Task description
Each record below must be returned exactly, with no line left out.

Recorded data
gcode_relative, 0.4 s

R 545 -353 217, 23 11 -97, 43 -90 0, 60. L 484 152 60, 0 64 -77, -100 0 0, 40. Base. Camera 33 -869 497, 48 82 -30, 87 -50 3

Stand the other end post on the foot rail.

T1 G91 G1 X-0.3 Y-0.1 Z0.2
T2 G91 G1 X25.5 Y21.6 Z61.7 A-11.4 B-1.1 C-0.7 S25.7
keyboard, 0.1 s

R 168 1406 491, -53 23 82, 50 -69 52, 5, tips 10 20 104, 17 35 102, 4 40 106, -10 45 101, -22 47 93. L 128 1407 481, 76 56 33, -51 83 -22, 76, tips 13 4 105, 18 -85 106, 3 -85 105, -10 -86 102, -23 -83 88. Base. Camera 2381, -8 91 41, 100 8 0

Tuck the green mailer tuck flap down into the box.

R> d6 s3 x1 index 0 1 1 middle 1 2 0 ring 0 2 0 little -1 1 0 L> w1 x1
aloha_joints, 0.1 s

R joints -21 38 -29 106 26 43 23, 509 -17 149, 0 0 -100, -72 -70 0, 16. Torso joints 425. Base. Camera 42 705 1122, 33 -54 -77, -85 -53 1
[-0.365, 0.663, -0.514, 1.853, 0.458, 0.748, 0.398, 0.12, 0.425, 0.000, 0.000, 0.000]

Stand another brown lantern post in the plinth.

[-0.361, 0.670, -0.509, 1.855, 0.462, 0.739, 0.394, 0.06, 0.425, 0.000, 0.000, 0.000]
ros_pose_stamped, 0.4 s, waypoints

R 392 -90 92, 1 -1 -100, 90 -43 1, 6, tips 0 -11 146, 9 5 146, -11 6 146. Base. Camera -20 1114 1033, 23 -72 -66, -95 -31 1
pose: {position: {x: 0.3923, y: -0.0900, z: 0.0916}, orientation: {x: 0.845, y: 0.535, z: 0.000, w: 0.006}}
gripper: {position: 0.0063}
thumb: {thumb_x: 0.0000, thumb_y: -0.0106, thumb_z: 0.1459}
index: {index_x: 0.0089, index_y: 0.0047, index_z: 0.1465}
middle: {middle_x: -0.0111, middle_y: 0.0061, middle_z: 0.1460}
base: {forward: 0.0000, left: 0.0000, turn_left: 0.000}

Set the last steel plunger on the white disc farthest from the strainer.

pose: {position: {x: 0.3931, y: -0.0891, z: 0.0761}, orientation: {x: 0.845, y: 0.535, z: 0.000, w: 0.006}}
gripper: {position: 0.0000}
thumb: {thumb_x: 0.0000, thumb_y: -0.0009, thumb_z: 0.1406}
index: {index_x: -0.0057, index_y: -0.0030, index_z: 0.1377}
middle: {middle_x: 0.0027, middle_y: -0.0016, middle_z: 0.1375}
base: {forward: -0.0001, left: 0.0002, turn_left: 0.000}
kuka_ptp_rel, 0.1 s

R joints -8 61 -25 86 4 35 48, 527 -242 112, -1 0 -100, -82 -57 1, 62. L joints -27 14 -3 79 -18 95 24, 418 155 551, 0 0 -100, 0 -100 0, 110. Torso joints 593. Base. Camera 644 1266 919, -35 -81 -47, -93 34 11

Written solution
gcode_relative, 0.4 s

R 545 -353 217, 23 11 -97, 43 -90 0, 60. L 484 152 60, 0 64 -77, -100 0 0, 40. Base. Camera 33 -869 497, 48 82 -30, 87 -50 3

Stand the other end post on the foot rail.

T1 G91 G1 X-0.3 Y-0.1 Z0.2
T2 G91 G1 X25.5 Y21.6 Z61.7 A-11.4 B-1.1 C-0.7 S25.7
keyboard, 0.1 s

R 168 1406 491, -53 23 82, 50 -69 52, 5, tips 10 20 104, 17 35 102, 4 40 106, -10 45 101, -22 47 93. L 128 1407 481, 76 56 33, -51 83 -22, 76, tips 13 4 105, 18 -85 106, 3 -85 105, -10 -86 102, -23 -83 88. Base. Camera 2381, -8 91 41, 100 8 0

Tuck the green mailer tuck flap down into the box.

R> d6 s3 x1 index 0 1 1 middle 1 2 0 ring 0 2 0 little -1 1 0 L> w1 x1
aloha_joints, 0.1 s

R joints -21 38 -29 106 26 43 23, 509 -17 149, 0 0 -100, -72 -70 0, 16. Torso joints 425. Base. Camera 42 705 1122, 33 -54 -77, -85 -53 1
[-0.365, 0.663, -0.514, 1.853, 0.458, 0.748, 0.398, 0.12, 0.425, 0.000, 0.000, 0.000]

Stand another brown lantern post in the plinth.

[-0.361, 0.670, -0.509, 1.855, 0.462, 0.739, 0.394, 0.06, 0.425, 0.000, 0.000, 0.000]
ros_pose_stamped, 0.4 s, waypoints

R 392 -90 92, 1 -1 -100, 90 -43 1, 6, tips 0 -11 146, 9 5 146, -11 6 146. Base. Camera -20 1114 1033, 23 -72 -66, -95 -31 1
pose: {position: {x: 0.3923, y: -0.0900, z: 0.0916}, orientation: {x: 0.845, y: 0.535, z: 0.000, w: 0.006}}
gripper: {position: 0.0063}
thumb: {thumb_x: 0.0000, thumb_y: -0.0106, thumb_z: 0.1459}
index: {index_x: 0.0089, index_y: 0.0047, index_z: 0.1465}
middle: {middle_x: -0.0111, middle_y: 0.0061, middle_z: 0.1460}
base: {forward: 0.0000, left: 0.0000, turn_left: 0.000}

Set the last steel plunger on the white disc farthest from the strainer.

pose: {position: {x: 0.3931, y: -0.0891, z: 0.0761}, orientation: {x: 0.845, y: 0.535, z: 0.000, w: 0.006}}
gripper: {position: 0.0000}
thumb: {thumb_x: 0.0000, thumb_y: -0.0009, thumb_z: 0.1406}
index: {index_x: -0.0057, index_y: -0.0030, index_z: 0.1377}
middle: {middle_x: 0.0027, middle_y: -0.0016, middle_z: 0.1375}
base: {forward: -0.0001, left: 0.0002, turn_left: 0.000}
kuka_ptp_rel, 0.1 s

R joints -8 61 -25 86 4 35 48, 527 -242 112, -1 0 -100, -82 -57 1, 62. L joints -27 14 -3 79 -18 95 24, 418 155 551, 0 0 -100, 0 -100 0, 110. Torso joints 593. Base. Camera 644 1266 919, -35 -81 -47, -93 34 11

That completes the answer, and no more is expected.